At St. John of God Hospital in Lunsar, Sierra Leone, there is a large courtyard filled with trees. I was sitting in this beautiful spot with Margaret Bangura while she recalled her joy at becoming a newly qualified midwife in the spring of last year.

A mother of five, Margaret has lived in the town of Lunsar all her life. She and her husband scrimped and saved to pay for her training. Her graduation day was one of the proudest moments in her life, matched only by the day when she started work at the hospital.

2015-08-17-1439847548-561217-PhotoInternationalMedicalCorps_Resized.jpg
Margaret Bangura is a midwife in Sierra Leone. She was trained by International Medical Corps in Ebola protection measures at the height of the outbreak.
Photo Credit: International Medical Corps

At that time, St. John of God's or Massebeneh, as the locals call it, was the main source of health care for a population of nearly fifty thousand people and was well known locally as a place where women, some as young as 15, would come to give birth safely.

The people here are poor, subsisting on farming rice and the local staple, cassava. The rates of infant and maternal mortality are high, making the services provided by Massebeneh vital.

Margaret smiled as she told me about the early weeks in the job. This happiness was to be short-lived. Within weeks of her starting, rumors about a strange new disease killing people in the rural villages began to circulate.

By July, Margaret and her friends knew its name -- Ebola.

Margaret felt the stress amongst her colleagues rising as the virus started to spread across Sierra Leone. But she told me that they had to carry on their work. Every day pregnant women were still coming to Massebeneh in need of their help.

Then, one of Margaret's friends, a surgical nurse, died. Fear of the disease began to spread through the staff and the community. She remembers that the number of women attending the clinic dramatically dropped off. The patients that still trickled into the hospital did so out of desperation.

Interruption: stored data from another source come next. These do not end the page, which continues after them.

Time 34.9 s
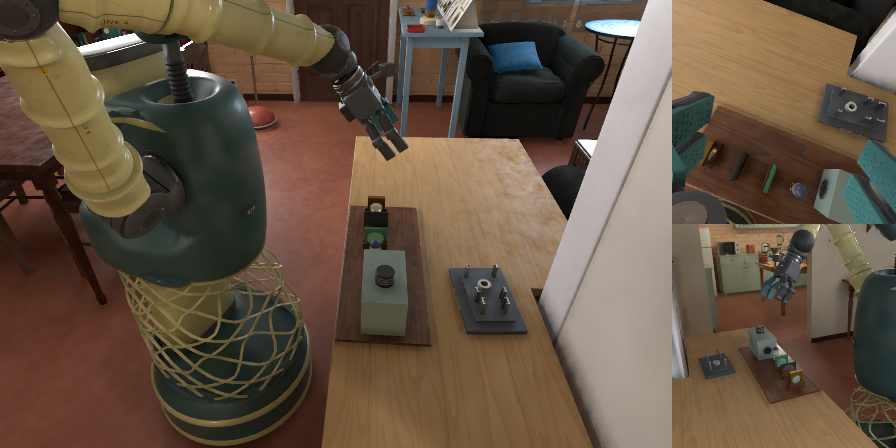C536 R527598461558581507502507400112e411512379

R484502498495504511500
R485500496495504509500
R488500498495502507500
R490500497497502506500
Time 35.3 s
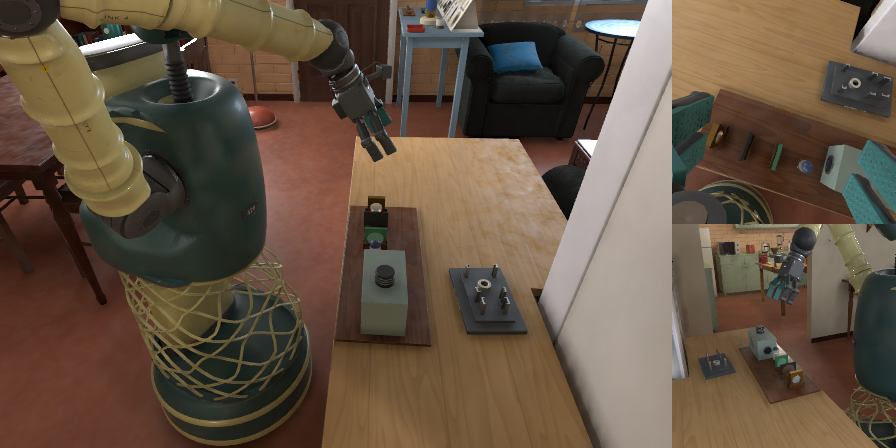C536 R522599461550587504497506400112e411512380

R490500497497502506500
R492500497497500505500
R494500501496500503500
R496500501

I asked her about how she felt about this turn of events, as a mother herself with children at home. She shrugged and told me that she did everything she could to keep her family safe, but this was a job she had dreamed of all her life and she couldn't abandon her patients.

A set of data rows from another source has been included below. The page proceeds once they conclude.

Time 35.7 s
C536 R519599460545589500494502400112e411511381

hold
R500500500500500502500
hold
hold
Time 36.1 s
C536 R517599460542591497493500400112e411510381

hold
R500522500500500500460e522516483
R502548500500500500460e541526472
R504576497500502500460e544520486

Throughout July and August of 2014, Ebola tore through Lunsar. Within only a few weeks, eight members of the staff at Massebeneh died, including the hospital's chief surgeon, Dr. Manuel García Viejo. The hospital was closed on September 24.

Margaret still grieves for those friends she lost, but she also speaks empathetically about the women in the community who had nowhere to go. With no medical intervention she knows hundreds must have died, not of Ebola, but of other complications common in rural village communities.

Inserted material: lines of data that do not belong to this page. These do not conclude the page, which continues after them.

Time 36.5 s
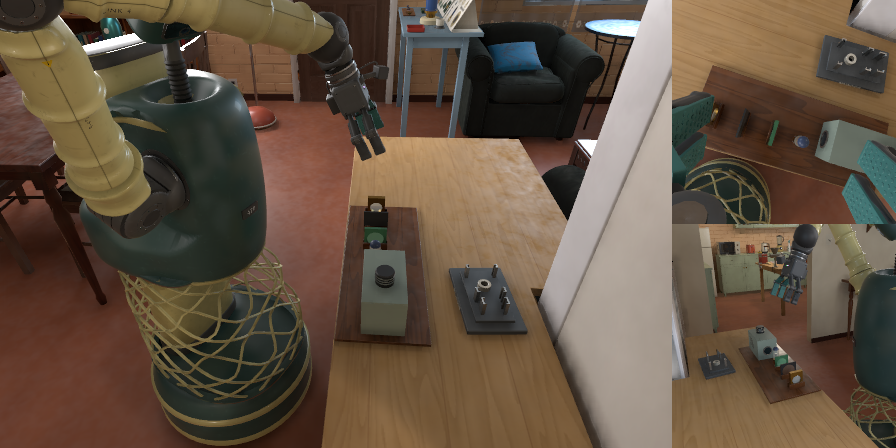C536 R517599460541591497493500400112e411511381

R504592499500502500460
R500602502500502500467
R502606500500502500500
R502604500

By early October, International Medical Corps began to construct an Ebola Treatment Center (ETC) a few kilometers up the road from Massenebeh. Brother Michael Karoma, the new head of Massenebeh, started having regular meetings with International Medical Corps staff who were to run the Lunsar ETC.

Both partners agreed that if the hospital were to reopen it would not only have to be made safe from Ebola, it would also have to be perceived as safe from Ebola by the local community.

First, International Medical Corps designed and built a triage facility, called a screening and referral unit (SRU), which would screen every person entering the hospital for signs of Ebola, and then would refer any patient with potential symptoms to the ETC.

Then, Margaret and her teammates were trained in the use of Personal Protective Equipment (PPE) at the ETC's training center. She laughs when she recalls the initial reaction of the villagers to her appearance in the PPE "spacesuits."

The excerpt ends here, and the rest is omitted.